AOS SVP Samuel Carver Receives 3,314 Shares Through Vesting

What Happened

  • Samuel M. Carver, Senior Vice President — Global Operations of SMITH A O CORP (AOS), received shares on 2026-02-13 from the scheduled vesting/settlement of equity awards. He received 2,605 shares from performance stock units (PSUs) that vested at 150% of target and 709 restricted stock units (RSUs) that became payable, for a gross total of 3,314 shares.
  • The filing shows 1,026 shares were withheld to satisfy tax withholding obligations (disposed) at $79.89 per share ($81,962).
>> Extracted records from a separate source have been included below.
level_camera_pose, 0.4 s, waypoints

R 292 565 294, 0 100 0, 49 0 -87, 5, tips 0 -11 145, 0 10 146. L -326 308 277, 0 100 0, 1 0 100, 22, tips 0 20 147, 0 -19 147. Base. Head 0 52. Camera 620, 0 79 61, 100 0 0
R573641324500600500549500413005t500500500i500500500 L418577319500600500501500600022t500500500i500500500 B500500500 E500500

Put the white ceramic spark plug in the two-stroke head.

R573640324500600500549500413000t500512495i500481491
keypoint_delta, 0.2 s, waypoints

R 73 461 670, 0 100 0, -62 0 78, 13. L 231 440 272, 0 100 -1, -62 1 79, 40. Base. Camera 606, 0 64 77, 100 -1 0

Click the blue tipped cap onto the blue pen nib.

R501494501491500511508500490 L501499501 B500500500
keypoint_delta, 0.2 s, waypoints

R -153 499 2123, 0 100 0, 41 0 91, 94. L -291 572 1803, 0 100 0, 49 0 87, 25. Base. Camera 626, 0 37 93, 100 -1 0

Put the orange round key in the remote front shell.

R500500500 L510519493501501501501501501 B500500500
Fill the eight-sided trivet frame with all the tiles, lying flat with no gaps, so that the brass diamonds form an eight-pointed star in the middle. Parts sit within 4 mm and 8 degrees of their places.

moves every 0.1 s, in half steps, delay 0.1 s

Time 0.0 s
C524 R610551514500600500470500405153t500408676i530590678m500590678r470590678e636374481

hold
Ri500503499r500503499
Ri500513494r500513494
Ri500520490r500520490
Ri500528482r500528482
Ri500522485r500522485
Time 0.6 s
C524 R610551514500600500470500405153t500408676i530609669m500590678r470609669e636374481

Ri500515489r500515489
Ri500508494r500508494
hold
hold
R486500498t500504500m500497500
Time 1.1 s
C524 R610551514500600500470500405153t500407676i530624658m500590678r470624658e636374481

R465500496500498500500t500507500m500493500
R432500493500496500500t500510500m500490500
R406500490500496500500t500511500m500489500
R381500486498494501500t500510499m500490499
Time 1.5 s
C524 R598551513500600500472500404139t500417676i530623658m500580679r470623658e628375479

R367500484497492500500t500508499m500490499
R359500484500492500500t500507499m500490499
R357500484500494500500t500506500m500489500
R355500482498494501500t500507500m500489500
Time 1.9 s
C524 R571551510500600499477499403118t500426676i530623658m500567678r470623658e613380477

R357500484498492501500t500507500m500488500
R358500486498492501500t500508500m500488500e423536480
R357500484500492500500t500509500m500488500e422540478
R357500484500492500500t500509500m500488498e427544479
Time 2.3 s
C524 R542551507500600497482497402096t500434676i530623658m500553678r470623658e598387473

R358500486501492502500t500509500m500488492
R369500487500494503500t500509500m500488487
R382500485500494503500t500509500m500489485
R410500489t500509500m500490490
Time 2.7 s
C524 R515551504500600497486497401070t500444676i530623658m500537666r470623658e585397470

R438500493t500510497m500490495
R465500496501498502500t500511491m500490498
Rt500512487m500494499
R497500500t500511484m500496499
Using the reported $79.89 price, the PSU conversion is roughly $208,113 and the RSU settlement is $56,638, for a gross value of about $264,751 and a net retained value of roughly $182,789 after withholding.
  • This was an award/vesting transaction (not an open-market purchase or sale) and is generally routine compensation rather than an explicit buy/sell signal.

Key Details

  • Transaction date: 2026-02-13; Filing date (Form 4): 2026-02-17 (filed four calendar days later; appears timely given weekend/holiday).
  • Prices shown: tax withholding and award valuation use $79.89 per share.
  • Shares reported acquired: 2,605 (PSU conversion) + 709 (RSU settlement) = 3,314 shares.
  • Shares disposed for taxes: 1,026 shares withheld, $81,962.
  • Net new shares retained: 3,314 − 1,026 = 2,288 shares (≈ $182,789 at $79.89).
  • Notable footnotes: PSUs vested at 150% of target for the 2023–2025 period (F3); RSUs were grants from 02/13/2023 that vested on 02/13/2026 (F4); withholding by the company satisfied tax obligations (F2); RSU settlement represented one share per unit (F1).
  • Shares owned after transaction: not specified in the filing.

Context

  • The "M" derivative entries reflect conversion/settlement of performance-based and restricted units into common shares (no cash exercise price). This was not a market sale—only shares were withheld to cover taxes (a common cashless settlement).
  • Such award/vesting filings are routine compensation events for executives and do not, by themselves, indicate the insider is buying or selling stock as a directional bet.